While classical conditioning could account for respondent behaviours, Skinner realized that it could not account for a great deal of learning. Instead, Skinner suggested that operant conditioning held far greater importance.

 Skinner invented different devices during his boyhood and he put these skills to work during his studies operant conditioning.

He created a device known as an operant conditioning chamber, most often referred to today as a Skinner box. The chamber was essentially a box that could hold a small animal such as a rat or pigeon. The box also contained a bar or key that the animal could press in order to receive a reward.

In order to track responses, Skinner also developed a device known as a cumulative recorder. The device recorded responses as an upward movement of a line so that response rates could be read by looking at the slope of the line.

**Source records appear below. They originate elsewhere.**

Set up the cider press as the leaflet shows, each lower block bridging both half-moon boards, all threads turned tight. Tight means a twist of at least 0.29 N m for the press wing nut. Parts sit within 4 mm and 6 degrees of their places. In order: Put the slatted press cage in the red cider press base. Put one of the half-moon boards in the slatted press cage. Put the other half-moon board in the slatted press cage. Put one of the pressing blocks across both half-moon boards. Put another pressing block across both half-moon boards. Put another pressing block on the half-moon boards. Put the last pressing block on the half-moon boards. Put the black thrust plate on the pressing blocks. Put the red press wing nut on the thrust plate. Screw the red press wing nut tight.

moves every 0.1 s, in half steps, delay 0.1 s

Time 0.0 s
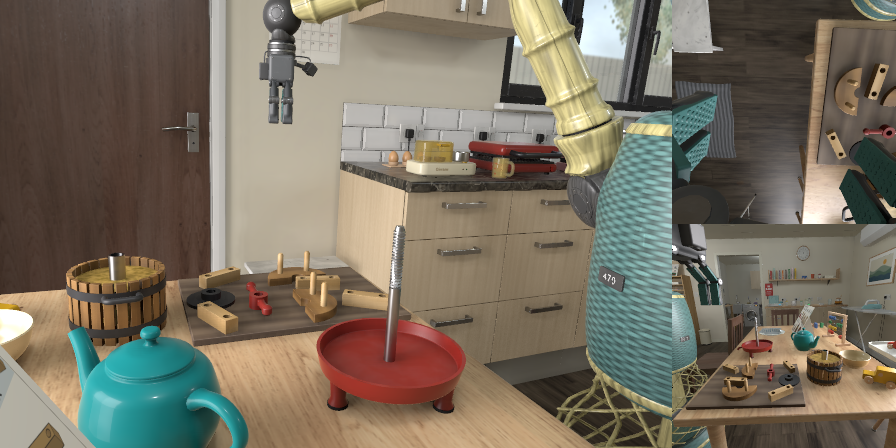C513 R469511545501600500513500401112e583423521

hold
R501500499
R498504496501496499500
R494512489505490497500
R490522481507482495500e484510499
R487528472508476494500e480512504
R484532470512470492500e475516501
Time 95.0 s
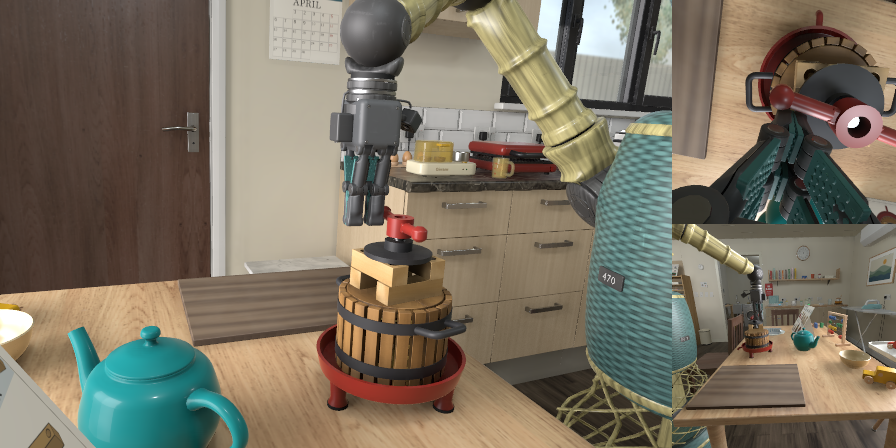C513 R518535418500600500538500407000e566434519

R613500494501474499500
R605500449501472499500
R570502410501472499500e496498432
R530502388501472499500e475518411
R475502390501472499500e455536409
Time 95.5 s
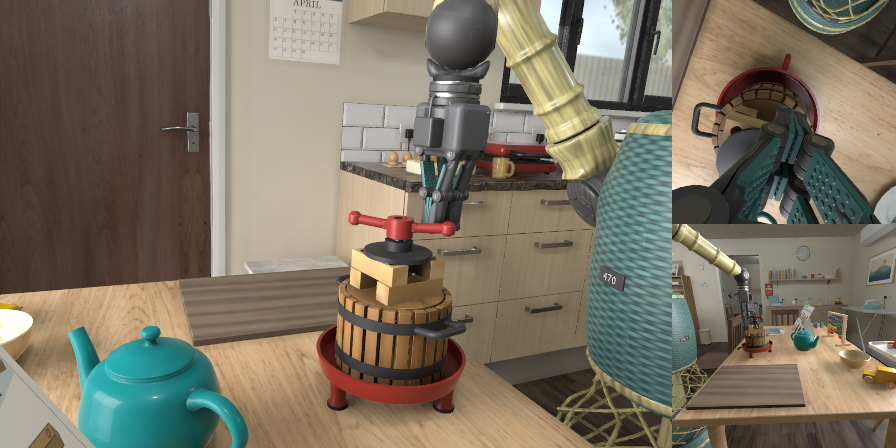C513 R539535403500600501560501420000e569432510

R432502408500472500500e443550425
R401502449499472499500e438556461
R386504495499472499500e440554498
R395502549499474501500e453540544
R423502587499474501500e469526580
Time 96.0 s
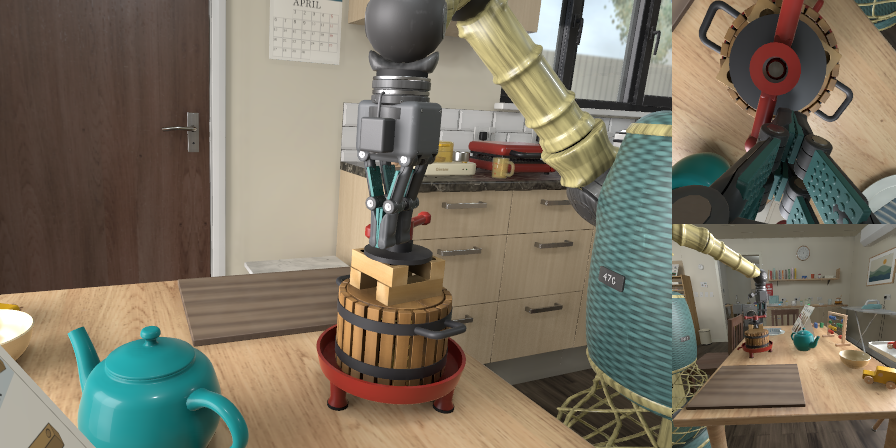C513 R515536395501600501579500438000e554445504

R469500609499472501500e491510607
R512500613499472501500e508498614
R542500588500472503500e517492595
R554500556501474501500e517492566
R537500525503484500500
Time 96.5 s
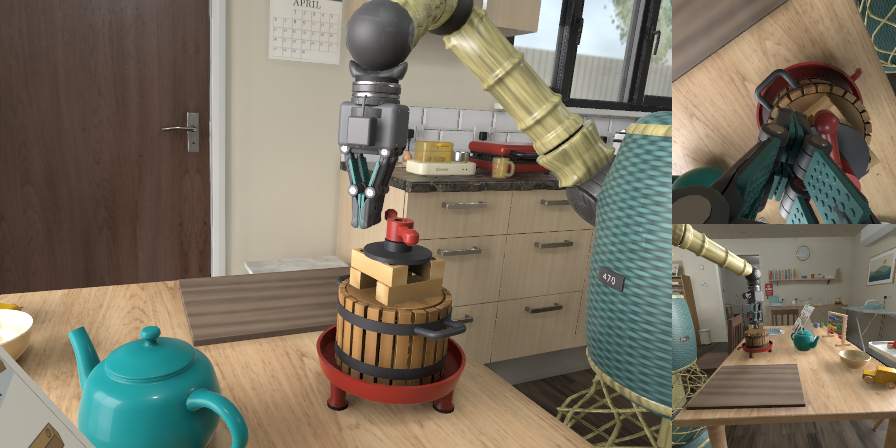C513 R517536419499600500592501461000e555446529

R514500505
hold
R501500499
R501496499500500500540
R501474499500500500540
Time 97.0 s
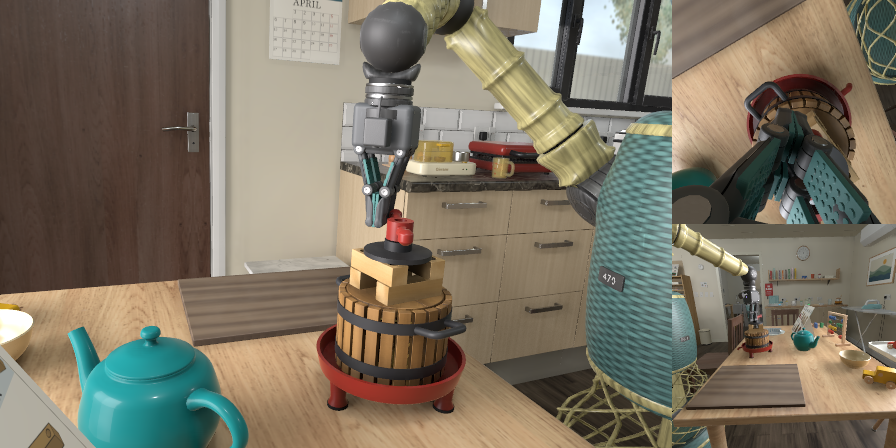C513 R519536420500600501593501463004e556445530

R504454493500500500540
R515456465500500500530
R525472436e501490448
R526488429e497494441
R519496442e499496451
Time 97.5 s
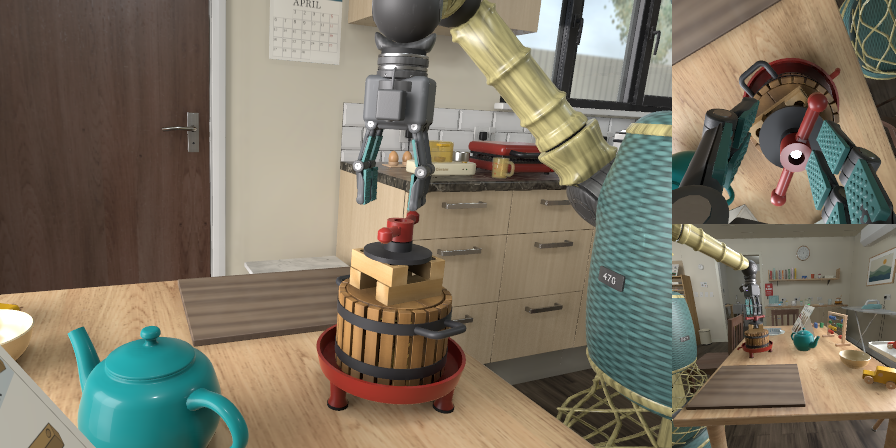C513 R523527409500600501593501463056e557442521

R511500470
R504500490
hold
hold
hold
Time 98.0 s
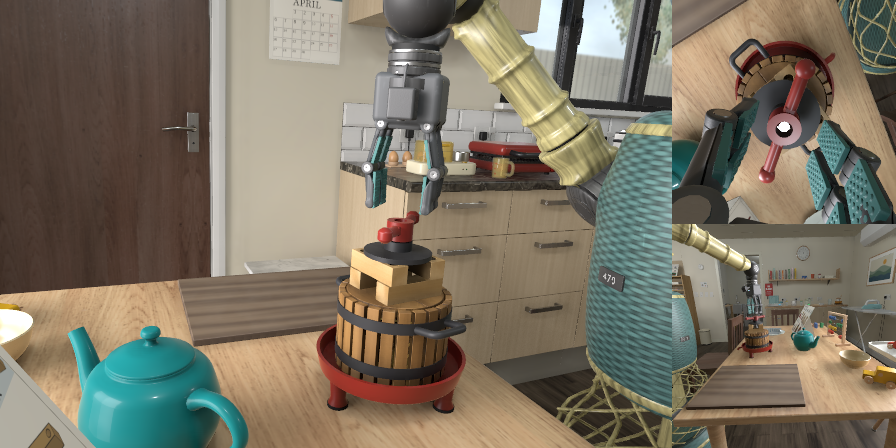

Reinforcement Schedules and its Working

We can find examples of operant conditioning at work all around us. Consider the case of children completing homework to earn a reward from a parent or teacher, or employees finishing projects to receive praise or promotions. Some more examples of operant conditioning in action:

  • If your child acts out during a shopping trip, you might give him a treat to get him to be quiet. Because you have positively reinforced the misbehaviour, he will probably be more likely to act out again in the future in order to receive another treat.
  • After performing in a community theatre play, you receive applause from the audience. This acts as a positive reinforcer inspiring you to try out for more performance roles.
  • You train your dog to fetch by offering him praise and a part on the head whenever he performs the behaviour correctly.
  • A professor tells students that if they have perfect attendance all semester, then they do not have to take the final comprehensive exam. By removing an unpleasant stimulus (the final test) students are negatively reinforced to attend class regularly.
  • If you fail to hand in a project on time, your boss becomes angry and berates your performance in front of your co-workers. This acts as a positive punisher making it less likely that you will finish projects late in the future.
  • A teen girl does not clean up her room as she was asked, so her parents take away her phone for the rest of the day. This is an example of a negative punishment in which a positive stimulus is taken away.

In some of these examples, the promise or possibility of rewards causes an increase in behaviour, but operant conditioning can also be used to decrease a behaviour. The removal of a desirable outcome or negative outcome application can be used to decrease or prevent undesirable behaviours. For example, a child may be told they will lose recess privileges if they talk out of turn in class. This potential for punishment may lead to a decrease in disruptive behaviours.


While behaviourism may have lost much of the dominance it held during the early part of the 20th-century, operant conditioning remains an important and often utilized tool in the learning and behaviour modification process. Sometimes natural consequences lead to changes in our behaviour. In other instances, rewards and punishments may be consciously doled out in order to create a change. Operant conditioning is something you may immediately recognize in your own life, whether it is in your approach to teaching your children good behaviour or in training the family dog to stop chewing on your favourite slippers. The important thing to remember is that with any type of learning, it can sometimes take time. Consider the type of reinforcement or punishment that may work best for your unique situation and assess which type of reinforcement schedule might lead to the best results.